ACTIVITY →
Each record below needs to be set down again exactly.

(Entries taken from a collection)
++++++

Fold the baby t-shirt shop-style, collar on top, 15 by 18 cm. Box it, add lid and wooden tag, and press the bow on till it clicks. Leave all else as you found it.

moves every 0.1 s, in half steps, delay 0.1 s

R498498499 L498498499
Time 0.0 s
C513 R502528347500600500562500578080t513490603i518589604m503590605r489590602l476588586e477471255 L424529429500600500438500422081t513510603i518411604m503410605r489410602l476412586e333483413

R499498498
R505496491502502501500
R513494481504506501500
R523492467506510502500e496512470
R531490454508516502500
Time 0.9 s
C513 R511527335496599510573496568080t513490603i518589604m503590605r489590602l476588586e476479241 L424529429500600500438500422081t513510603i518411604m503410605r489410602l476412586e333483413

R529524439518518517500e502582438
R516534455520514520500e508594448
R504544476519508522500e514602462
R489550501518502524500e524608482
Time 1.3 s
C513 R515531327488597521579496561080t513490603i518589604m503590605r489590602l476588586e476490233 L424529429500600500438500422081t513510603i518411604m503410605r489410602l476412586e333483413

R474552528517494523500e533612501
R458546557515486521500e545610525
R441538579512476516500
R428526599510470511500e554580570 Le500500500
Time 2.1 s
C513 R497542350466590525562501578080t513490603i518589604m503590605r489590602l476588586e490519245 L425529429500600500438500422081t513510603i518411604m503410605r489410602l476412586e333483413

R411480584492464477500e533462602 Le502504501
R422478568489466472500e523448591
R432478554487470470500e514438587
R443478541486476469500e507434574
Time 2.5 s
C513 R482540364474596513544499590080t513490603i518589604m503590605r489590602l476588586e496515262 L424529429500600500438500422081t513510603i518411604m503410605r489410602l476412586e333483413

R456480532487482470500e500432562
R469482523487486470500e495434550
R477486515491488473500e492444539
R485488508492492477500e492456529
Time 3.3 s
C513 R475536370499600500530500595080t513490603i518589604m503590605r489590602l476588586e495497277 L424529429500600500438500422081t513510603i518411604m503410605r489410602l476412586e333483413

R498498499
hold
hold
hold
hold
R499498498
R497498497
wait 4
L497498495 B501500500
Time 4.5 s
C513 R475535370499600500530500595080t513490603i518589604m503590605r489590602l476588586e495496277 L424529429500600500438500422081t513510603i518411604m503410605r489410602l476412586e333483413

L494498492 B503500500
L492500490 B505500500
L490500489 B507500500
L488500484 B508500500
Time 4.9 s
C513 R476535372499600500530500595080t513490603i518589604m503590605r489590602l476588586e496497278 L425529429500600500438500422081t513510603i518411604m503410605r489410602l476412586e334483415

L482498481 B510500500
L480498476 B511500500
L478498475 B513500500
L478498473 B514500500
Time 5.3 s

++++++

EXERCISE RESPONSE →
Fold the baby t-shirt shop-style, collar on top, 15 by 18 cm. Box it, add lid and wooden tag, and press the bow on till it clicks. Leave all else as you found it.

moves every 0.1 s, in half steps, delay 0.1 s

R498498499 L498498499
Time 0.0 s
C513 R502528347500600500562500578080t513490603i518589604m503590605r489590602l476588586e477471255 L424529429500600500438500422081t513510603i518411604m503410605r489410602l476412586e333483413

R499498498
R505496491502502501500
R513494481504506501500
R523492467506510502500e496512470
R531490454508516502500
Time 0.9 s
C513 R511527335496599510573496568080t513490603i518589604m503590605r489590602l476588586e476479241 L424529429500600500438500422081t513510603i518411604m503410605r489410602l476412586e333483413

R529524439518518517500e502582438
R516534455520514520500e508594448
R504544476519508522500e514602462
R489550501518502524500e524608482
Time 1.3 s
C513 R515531327488597521579496561080t513490603i518589604m503590605r489590602l476588586e476490233 L424529429500600500438500422081t513510603i518411604m503410605r489410602l476412586e333483413

R474552528517494523500e533612501
R458546557515486521500e545610525
R441538579512476516500
R428526599510470511500e554580570 Le500500500
Time 2.1 s
C513 R497542350466590525562501578080t513490603i518589604m503590605r489590602l476588586e490519245 L425529429500600500438500422081t513510603i518411604m503410605r489410602l476412586e333483413

R411480584492464477500e533462602 Le502504501
R422478568489466472500e523448591
R432478554487470470500e514438587
R443478541486476469500e507434574
Time 2.5 s
C513 R482540364474596513544499590080t513490603i518589604m503590605r489590602l476588586e496515262 L424529429500600500438500422081t513510603i518411604m503410605r489410602l476412586e333483413

R456480532487482470500e500432562
R469482523487486470500e495434550
R477486515491488473500e492444539
R485488508492492477500e492456529
Time 3.3 s
C513 R475536370499600500530500595080t513490603i518589604m503590605r489590602l476588586e495497277 L424529429500600500438500422081t513510603i518411604m503410605r489410602l476412586e333483413

R498498499
hold
hold
hold
hold
R499498498
R497498497
wait 4
L497498495 B501500500
Time 4.5 s
C513 R475535370499600500530500595080t513490603i518589604m503590605r489590602l476588586e495496277 L424529429500600500438500422081t513510603i518411604m503410605r489410602l476412586e333483413

L494498492 B503500500
L492500490 B505500500
L490500489 B507500500
L488500484 B508500500
Time 4.9 s
C513 R476535372499600500530500595080t513490603i518589604m503590605r489590602l476588586e496497278 L425529429500600500438500422081t513510603i518411604m503410605r489410602l476412586e334483415

L482498481 B510500500
L480498476 B511500500
L478498475 B513500500
L478498473 B514500500
Time 5.3 s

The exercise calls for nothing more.